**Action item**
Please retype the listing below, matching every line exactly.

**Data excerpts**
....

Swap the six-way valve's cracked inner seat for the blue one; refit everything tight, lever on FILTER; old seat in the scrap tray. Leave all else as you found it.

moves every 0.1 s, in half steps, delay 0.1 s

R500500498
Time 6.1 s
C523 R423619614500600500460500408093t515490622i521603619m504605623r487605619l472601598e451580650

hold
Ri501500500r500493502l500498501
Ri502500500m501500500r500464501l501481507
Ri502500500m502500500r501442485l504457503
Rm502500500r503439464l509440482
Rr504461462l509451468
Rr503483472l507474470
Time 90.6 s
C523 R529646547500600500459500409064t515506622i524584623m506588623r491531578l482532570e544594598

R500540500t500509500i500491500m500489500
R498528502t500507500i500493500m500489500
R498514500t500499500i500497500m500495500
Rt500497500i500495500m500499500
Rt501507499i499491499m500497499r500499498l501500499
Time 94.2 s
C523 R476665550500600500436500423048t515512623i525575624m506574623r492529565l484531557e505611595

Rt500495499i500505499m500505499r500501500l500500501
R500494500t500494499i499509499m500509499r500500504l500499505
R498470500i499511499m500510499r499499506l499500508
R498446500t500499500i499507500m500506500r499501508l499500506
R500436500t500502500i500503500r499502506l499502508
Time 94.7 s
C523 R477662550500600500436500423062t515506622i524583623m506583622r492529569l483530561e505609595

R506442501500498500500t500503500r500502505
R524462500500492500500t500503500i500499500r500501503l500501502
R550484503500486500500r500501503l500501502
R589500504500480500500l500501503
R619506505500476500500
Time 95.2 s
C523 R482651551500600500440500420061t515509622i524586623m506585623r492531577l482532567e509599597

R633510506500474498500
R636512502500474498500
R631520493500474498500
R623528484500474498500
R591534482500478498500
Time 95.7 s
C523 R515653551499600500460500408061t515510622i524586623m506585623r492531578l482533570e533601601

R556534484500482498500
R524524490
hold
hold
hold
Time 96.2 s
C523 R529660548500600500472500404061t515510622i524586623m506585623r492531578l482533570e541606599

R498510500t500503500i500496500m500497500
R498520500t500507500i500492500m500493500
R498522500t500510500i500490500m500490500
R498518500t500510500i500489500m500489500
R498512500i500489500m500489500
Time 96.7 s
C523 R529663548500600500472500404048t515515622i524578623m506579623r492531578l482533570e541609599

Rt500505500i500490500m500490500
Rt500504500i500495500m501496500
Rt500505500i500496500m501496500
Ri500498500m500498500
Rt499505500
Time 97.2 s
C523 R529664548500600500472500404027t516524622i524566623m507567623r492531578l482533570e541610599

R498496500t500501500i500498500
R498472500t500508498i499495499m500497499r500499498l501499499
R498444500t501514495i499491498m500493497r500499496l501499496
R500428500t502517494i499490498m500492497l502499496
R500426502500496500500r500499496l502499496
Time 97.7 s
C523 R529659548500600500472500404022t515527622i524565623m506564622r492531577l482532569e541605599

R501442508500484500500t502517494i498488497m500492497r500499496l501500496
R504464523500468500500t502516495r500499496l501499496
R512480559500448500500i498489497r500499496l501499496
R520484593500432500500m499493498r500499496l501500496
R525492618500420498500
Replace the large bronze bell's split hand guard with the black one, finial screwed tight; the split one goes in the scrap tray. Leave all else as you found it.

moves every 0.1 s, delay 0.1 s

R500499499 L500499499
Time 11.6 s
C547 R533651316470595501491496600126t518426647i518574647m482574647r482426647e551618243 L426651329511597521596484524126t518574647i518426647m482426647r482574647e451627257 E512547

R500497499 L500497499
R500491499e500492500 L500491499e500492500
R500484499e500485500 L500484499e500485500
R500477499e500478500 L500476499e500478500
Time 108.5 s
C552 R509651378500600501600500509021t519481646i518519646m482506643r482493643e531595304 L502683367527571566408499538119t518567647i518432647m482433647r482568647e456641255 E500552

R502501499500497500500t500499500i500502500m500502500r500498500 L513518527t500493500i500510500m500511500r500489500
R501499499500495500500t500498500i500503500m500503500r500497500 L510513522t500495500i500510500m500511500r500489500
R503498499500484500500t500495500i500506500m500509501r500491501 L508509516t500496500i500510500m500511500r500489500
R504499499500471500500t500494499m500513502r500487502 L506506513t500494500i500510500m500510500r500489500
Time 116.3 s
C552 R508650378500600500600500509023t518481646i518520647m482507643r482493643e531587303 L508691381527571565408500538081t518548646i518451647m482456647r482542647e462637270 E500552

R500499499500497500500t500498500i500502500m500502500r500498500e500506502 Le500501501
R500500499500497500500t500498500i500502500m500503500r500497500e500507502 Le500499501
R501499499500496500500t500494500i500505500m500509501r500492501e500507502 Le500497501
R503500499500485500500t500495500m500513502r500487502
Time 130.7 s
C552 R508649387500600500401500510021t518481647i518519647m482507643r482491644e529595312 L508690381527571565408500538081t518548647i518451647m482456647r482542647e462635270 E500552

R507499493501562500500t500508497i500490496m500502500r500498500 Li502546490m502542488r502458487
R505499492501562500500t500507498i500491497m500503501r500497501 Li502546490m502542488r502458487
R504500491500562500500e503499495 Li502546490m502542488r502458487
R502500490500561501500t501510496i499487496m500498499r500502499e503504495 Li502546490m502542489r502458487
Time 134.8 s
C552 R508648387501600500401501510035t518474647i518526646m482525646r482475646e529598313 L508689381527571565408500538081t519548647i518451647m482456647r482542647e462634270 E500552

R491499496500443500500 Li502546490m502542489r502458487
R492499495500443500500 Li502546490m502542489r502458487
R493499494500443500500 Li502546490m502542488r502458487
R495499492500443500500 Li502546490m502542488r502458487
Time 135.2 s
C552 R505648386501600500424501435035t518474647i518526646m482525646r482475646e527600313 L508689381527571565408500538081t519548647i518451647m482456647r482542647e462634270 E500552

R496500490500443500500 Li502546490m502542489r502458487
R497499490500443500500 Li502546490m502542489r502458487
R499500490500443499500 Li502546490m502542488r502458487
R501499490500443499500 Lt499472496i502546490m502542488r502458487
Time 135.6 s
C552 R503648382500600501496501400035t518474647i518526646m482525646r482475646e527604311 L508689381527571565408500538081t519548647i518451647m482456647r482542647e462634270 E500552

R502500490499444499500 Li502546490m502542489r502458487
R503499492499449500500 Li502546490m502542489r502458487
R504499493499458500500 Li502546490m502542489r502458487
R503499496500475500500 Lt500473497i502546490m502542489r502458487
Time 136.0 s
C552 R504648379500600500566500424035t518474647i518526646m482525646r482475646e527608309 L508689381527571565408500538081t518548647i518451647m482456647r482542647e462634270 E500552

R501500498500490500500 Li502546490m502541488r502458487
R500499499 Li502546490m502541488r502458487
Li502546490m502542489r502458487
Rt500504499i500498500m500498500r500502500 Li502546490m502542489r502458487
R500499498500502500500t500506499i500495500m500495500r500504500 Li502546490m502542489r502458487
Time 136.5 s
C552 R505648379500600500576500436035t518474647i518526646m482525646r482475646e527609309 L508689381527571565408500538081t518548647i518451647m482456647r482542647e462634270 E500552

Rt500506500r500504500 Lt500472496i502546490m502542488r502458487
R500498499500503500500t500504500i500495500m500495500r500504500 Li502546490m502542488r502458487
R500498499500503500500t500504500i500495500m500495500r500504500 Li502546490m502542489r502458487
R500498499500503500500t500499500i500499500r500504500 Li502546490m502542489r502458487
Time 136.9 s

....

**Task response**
Swap the six-way valve's cracked inner seat for the blue one; refit everything tight, lever on FILTER; old seat in the scrap tray. Leave all else as you found it.

moves every 0.1 s, in half steps, delay 0.1 s

R500500498
Time 6.1 s
C523 R423619614500600500460500408093t515490622i521603619m504605623r487605619l472601598e451580650

hold
Ri501500500r500493502l500498501
Ri502500500m501500500r500464501l501481507
Ri502500500m502500500r501442485l504457503
Rm502500500r503439464l509440482
Rr504461462l509451468
Rr503483472l507474470
Time 90.6 s
C523 R529646547500600500459500409064t515506622i524584623m506588623r491531578l482532570e544594598

R500540500t500509500i500491500m500489500
R498528502t500507500i500493500m500489500
R498514500t500499500i500497500m500495500
Rt500497500i500495500m500499500
Rt501507499i499491499m500497499r500499498l501500499
Time 94.2 s
C523 R476665550500600500436500423048t515512623i525575624m506574623r492529565l484531557e505611595

Rt500495499i500505499m500505499r500501500l500500501
R500494500t500494499i499509499m500509499r500500504l500499505
R498470500i499511499m500510499r499499506l499500508
R498446500t500499500i499507500m500506500r499501508l499500506
R500436500t500502500i500503500r499502506l499502508
Time 94.7 s
C523 R477662550500600500436500423062t515506622i524583623m506583622r492529569l483530561e505609595

R506442501500498500500t500503500r500502505
R524462500500492500500t500503500i500499500r500501503l500501502
R550484503500486500500r500501503l500501502
R589500504500480500500l500501503
R619506505500476500500
Time 95.2 s
C523 R482651551500600500440500420061t515509622i524586623m506585623r492531577l482532567e509599597

R633510506500474498500
R636512502500474498500
R631520493500474498500
R623528484500474498500
R591534482500478498500
Time 95.7 s
C523 R515653551499600500460500408061t515510622i524586623m506585623r492531578l482533570e533601601

R556534484500482498500
R524524490
hold
hold
hold
Time 96.2 s
C523 R529660548500600500472500404061t515510622i524586623m506585623r492531578l482533570e541606599

R498510500t500503500i500496500m500497500
R498520500t500507500i500492500m500493500
R498522500t500510500i500490500m500490500
R498518500t500510500i500489500m500489500
R498512500i500489500m500489500
Time 96.7 s
C523 R529663548500600500472500404048t515515622i524578623m506579623r492531578l482533570e541609599

Rt500505500i500490500m500490500
Rt500504500i500495500m501496500
Rt500505500i500496500m501496500
Ri500498500m500498500
Rt499505500
Time 97.2 s
C523 R529664548500600500472500404027t516524622i524566623m507567623r492531578l482533570e541610599

R498496500t500501500i500498500
R498472500t500508498i499495499m500497499r500499498l501499499
R498444500t501514495i499491498m500493497r500499496l501499496
R500428500t502517494i499490498m500492497l502499496
R500426502500496500500r500499496l502499496
Time 97.7 s
C523 R529659548500600500472500404022t515527622i524565623m506564622r492531577l482532569e541605599

R501442508500484500500t502517494i498488497m500492497r500499496l501500496
R504464523500468500500t502516495r500499496l501499496
R512480559500448500500i498489497r500499496l501499496
R520484593500432500500m499493498r500499496l501500496
R525492618500420498500
Replace the large bronze bell's split hand guard with the black one, finial screwed tight; the split one goes in the scrap tray. Leave all else as you found it.

moves every 0.1 s, delay 0.1 s

R500499499 L500499499
Time 11.6 s
C547 R533651316470595501491496600126t518426647i518574647m482574647r482426647e551618243 L426651329511597521596484524126t518574647i518426647m482426647r482574647e451627257 E512547

R500497499 L500497499
R500491499e500492500 L500491499e500492500
R500484499e500485500 L500484499e500485500
R500477499e500478500 L500476499e500478500
Time 108.5 s
C552 R509651378500600501600500509021t519481646i518519646m482506643r482493643e531595304 L502683367527571566408499538119t518567647i518432647m482433647r482568647e456641255 E500552

R502501499500497500500t500499500i500502500m500502500r500498500 L513518527t500493500i500510500m500511500r500489500
R501499499500495500500t500498500i500503500m500503500r500497500 L510513522t500495500i500510500m500511500r500489500
R503498499500484500500t500495500i500506500m500509501r500491501 L508509516t500496500i500510500m500511500r500489500
R504499499500471500500t500494499m500513502r500487502 L506506513t500494500i500510500m500510500r500489500
Time 116.3 s
C552 R508650378500600500600500509023t518481646i518520647m482507643r482493643e531587303 L508691381527571565408500538081t518548646i518451647m482456647r482542647e462637270 E500552

R500499499500497500500t500498500i500502500m500502500r500498500e500506502 Le500501501
R500500499500497500500t500498500i500502500m500503500r500497500e500507502 Le500499501
R501499499500496500500t500494500i500505500m500509501r500492501e500507502 Le500497501
R503500499500485500500t500495500m500513502r500487502
Time 130.7 s
C552 R508649387500600500401500510021t518481647i518519647m482507643r482491644e529595312 L508690381527571565408500538081t518548647i518451647m482456647r482542647e462635270 E500552

R507499493501562500500t500508497i500490496m500502500r500498500 Li502546490m502542488r502458487
R505499492501562500500t500507498i500491497m500503501r500497501 Li502546490m502542488r502458487
R504500491500562500500e503499495 Li502546490m502542488r502458487
R502500490500561501500t501510496i499487496m500498499r500502499e503504495 Li502546490m502542489r502458487
Time 134.8 s
C552 R508648387501600500401501510035t518474647i518526646m482525646r482475646e529598313 L508689381527571565408500538081t519548647i518451647m482456647r482542647e462634270 E500552

R491499496500443500500 Li502546490m502542489r502458487
R492499495500443500500 Li502546490m502542489r502458487
R493499494500443500500 Li502546490m502542488r502458487
R495499492500443500500 Li502546490m502542488r502458487
Time 135.2 s
C552 R505648386501600500424501435035t518474647i518526646m482525646r482475646e527600313 L508689381527571565408500538081t519548647i518451647m482456647r482542647e462634270 E500552

R496500490500443500500 Li502546490m502542489r502458487
R497499490500443500500 Li502546490m502542489r502458487
R499500490500443499500 Li502546490m502542488r502458487
R501499490500443499500 Lt499472496i502546490m502542488r502458487
Time 135.6 s
C552 R503648382500600501496501400035t518474647i518526646m482525646r482475646e527604311 L508689381527571565408500538081t519548647i518451647m482456647r482542647e462634270 E500552

R502500490499444499500 Li502546490m502542489r502458487
R503499492499449500500 Li502546490m502542489r502458487
R504499493499458500500 Li502546490m502542489r502458487
R503499496500475500500 Lt500473497i502546490m502542489r502458487
Time 136.0 s
C552 R504648379500600500566500424035t518474647i518526646m482525646r482475646e527608309 L508689381527571565408500538081t518548647i518451647m482456647r482542647e462634270 E500552

R501500498500490500500 Li502546490m502541488r502458487
R500499499 Li502546490m502541488r502458487
Li502546490m502542489r502458487
Rt500504499i500498500m500498500r500502500 Li502546490m502542489r502458487
R500499498500502500500t500506499i500495500m500495500r500504500 Li502546490m502542489r502458487
Time 136.5 s
C552 R505648379500600500576500436035t518474647i518526646m482525646r482475646e527609309 L508689381527571565408500538081t518548647i518451647m482456647r482542647e462634270 E500552

Rt500506500r500504500 Lt500472496i502546490m502542488r502458487
R500498499500503500500t500504500i500495500m500495500r500504500 Li502546490m502542488r502458487
R500498499500503500500t500504500i500495500m500495500r500504500 Li502546490m502542489r502458487
R500498499500503500500t500499500i500499500r500504500 Li502546490m502542489r502458487
Time 136.9 s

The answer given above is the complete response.